Comment 32 nascentmind 2009-05-04 20:36:05 UTC
Yes. Usually the minimize and animations associated with it is slow.

I did it in two methods.
Did kwin --replace, went to system settings and removed the effects and started amarok and then gave the command. It showed up instantenously. In fact very fast using xterm.

For some reason doing a compiz --replace this time crashed the window manager.

Just to be sure about the speed I redid the above step again. Next checked it on only kwin compositing and it was slow.
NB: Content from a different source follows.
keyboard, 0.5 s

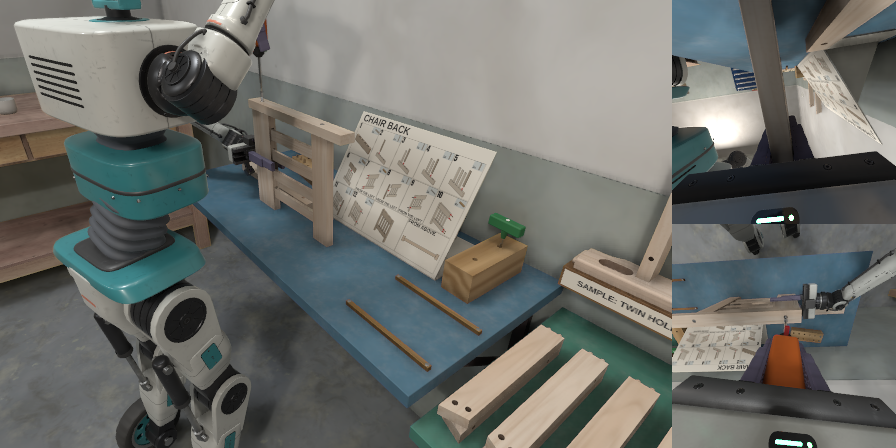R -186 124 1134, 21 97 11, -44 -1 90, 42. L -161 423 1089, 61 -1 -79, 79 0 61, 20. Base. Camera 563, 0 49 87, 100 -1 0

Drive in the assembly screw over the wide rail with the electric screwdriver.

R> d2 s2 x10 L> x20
Its took atleast 3 secs to pop out in konsole and i think 2.5 secs using xterm.
Checked using compiz --replace and there too it was slow both in xterm and konsole.
Comment 33 Thomas Lübking 2009-05-05 21:55:45 UTC
ok, i think i misunderstood (comment #26):
opening an xterm (from taskbar or launching a new app) is fast?
does it just hang with Qt (and maybe GTK+) apps?

please don't restart kwin everytime, that won't help you, so:
keep effects activated (translucent windows/shadows etc)
-> start an xterm (-> is there a delay?)
-> start kcalc (-> is there a delay? - it won't come up as fast as the xterm, but that's normal)
-> minimize the xterm (to taskbar), restore it (-> is there a delay?)
-> minimize kcalc (to taskbar), restore it (-> is there a delay?)

last: 
- change the window decoration (try plastik, NOT the UI style. kwin's deco: settings -> appearance -> windows)
Comment 34 Ben Creasy 2018-03-03 17:32:32 UTC
Please reopen if this is still happening in KDE 5.